Just as an aside: the biggest womanizer I knew a former friend (former for good reason) said long ago to me, “women want to be deceived”. Isn’t that interesting, a man with such a flawed constitution (the list is heavy) attracting so many women, even after showing his true colors? He once told his wife he would give her a million dollars to leave (and yes, he several millions).
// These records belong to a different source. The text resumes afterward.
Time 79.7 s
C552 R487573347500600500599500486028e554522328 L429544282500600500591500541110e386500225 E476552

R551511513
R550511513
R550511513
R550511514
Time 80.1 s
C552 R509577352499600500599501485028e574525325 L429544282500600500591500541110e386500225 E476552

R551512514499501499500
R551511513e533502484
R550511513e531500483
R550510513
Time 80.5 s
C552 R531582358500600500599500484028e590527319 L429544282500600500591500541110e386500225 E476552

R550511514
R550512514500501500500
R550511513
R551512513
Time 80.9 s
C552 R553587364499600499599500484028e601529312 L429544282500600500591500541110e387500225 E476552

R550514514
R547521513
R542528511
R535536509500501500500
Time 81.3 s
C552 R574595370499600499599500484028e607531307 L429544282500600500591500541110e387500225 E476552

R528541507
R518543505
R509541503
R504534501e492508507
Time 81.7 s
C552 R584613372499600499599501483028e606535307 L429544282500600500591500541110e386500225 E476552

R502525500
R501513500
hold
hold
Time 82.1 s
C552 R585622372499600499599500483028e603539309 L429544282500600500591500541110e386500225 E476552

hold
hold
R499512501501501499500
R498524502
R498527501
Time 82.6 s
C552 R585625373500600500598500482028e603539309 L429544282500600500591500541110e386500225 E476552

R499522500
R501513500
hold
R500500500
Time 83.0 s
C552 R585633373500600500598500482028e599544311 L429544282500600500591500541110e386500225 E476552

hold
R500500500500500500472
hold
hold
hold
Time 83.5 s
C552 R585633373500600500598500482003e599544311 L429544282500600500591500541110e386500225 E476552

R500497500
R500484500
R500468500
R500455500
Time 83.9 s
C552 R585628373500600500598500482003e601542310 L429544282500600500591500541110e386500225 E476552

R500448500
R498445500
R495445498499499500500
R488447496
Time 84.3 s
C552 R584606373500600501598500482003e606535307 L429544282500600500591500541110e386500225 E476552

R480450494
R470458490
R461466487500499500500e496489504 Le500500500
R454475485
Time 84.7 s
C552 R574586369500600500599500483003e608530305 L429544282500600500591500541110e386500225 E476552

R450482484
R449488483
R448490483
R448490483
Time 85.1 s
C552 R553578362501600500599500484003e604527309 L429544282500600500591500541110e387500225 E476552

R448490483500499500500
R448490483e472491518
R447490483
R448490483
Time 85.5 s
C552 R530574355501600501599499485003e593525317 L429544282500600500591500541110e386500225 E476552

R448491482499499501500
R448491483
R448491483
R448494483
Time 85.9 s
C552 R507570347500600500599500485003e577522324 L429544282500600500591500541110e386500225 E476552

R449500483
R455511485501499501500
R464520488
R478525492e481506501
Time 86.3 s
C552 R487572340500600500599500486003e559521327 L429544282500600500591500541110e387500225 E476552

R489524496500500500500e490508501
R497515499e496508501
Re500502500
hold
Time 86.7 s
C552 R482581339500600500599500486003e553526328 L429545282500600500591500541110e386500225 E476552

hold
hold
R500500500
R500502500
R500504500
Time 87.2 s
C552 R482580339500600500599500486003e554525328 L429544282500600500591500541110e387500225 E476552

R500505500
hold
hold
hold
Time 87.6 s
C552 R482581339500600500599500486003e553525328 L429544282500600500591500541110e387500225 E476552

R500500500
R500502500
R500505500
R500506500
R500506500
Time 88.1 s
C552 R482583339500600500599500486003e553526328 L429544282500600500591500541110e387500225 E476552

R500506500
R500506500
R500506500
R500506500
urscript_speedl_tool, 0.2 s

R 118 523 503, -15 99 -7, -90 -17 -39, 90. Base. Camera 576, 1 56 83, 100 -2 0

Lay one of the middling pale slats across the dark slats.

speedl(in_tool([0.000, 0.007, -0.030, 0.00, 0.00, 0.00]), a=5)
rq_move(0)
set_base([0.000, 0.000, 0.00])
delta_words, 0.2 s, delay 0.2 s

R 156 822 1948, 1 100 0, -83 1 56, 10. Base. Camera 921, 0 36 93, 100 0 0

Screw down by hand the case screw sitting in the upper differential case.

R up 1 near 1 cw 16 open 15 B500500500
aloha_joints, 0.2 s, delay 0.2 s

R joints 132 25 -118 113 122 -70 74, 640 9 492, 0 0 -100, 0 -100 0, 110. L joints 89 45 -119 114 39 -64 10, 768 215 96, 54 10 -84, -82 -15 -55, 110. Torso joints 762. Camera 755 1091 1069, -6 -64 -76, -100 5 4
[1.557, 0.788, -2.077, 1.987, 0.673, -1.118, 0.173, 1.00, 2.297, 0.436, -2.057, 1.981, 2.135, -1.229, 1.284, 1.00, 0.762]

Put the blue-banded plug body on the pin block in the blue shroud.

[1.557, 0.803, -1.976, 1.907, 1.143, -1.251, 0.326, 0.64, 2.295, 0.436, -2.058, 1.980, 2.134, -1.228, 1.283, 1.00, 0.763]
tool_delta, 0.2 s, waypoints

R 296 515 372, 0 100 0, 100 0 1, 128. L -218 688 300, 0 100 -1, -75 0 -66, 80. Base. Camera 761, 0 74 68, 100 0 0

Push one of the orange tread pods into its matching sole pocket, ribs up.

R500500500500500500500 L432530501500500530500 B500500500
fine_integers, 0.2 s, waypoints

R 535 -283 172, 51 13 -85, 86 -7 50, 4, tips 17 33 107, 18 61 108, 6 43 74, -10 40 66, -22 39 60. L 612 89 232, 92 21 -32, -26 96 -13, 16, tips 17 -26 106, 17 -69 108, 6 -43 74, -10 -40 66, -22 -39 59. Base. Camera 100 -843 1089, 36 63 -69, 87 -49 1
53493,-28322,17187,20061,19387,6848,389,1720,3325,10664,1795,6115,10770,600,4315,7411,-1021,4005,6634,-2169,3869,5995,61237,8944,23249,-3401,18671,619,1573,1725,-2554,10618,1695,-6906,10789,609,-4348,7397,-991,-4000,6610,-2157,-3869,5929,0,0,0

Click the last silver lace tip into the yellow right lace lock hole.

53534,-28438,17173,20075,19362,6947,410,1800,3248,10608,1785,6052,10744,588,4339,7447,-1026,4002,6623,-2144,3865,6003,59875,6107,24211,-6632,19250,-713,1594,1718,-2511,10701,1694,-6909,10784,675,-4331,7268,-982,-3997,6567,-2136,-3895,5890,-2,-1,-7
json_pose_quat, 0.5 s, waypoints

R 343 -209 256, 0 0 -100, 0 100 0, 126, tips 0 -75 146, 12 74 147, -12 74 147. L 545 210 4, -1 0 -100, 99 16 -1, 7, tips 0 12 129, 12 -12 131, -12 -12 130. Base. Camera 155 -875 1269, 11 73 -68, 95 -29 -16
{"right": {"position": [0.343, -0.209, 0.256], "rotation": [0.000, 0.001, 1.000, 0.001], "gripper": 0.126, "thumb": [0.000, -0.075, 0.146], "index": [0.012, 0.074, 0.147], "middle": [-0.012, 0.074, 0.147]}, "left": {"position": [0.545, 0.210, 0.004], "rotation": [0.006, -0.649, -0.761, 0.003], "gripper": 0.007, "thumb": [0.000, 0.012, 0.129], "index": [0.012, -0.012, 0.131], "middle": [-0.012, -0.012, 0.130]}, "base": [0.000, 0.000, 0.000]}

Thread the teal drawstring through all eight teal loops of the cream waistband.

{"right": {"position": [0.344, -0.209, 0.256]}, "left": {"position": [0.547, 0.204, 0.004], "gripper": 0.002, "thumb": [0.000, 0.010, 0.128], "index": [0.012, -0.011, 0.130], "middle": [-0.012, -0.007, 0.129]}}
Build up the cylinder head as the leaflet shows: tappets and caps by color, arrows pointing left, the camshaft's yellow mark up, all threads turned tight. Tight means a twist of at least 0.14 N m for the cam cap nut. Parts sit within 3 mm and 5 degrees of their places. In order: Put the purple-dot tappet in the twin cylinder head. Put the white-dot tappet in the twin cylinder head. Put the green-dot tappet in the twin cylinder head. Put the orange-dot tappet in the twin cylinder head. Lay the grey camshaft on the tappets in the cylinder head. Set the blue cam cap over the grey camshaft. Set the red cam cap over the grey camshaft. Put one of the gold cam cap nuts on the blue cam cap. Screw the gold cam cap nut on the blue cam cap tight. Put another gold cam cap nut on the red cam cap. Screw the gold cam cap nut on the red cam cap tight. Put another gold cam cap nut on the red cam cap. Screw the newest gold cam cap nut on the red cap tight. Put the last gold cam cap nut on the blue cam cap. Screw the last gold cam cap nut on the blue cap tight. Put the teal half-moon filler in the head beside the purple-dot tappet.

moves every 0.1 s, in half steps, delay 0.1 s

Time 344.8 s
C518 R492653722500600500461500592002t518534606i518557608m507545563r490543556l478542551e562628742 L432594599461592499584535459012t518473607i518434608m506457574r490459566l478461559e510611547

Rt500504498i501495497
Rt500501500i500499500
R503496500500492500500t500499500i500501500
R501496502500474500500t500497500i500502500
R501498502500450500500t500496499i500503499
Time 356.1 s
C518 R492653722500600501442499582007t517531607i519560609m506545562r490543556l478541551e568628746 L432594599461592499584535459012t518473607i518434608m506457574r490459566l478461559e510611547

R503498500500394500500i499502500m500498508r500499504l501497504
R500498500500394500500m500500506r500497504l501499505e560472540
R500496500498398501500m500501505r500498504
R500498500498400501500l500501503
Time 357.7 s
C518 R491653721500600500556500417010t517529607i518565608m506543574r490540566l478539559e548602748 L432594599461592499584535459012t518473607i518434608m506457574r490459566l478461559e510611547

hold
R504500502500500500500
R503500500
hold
And til this day, she ain’t goin’ nowhere, even though she is a pharmacist and free to go.
Hopefully I can continue on the topic of “predatory men” later on; I mean, uh… ahem… men who women throw themselves at.
And to be clear, to move forward peacefully, because this seems to be an area of contention: when I say women, I do not mean literally all women! I thought his was implied all along, but it apparently is not in all people considering “not all of us” or “not all women” is said so frequently in such conversations.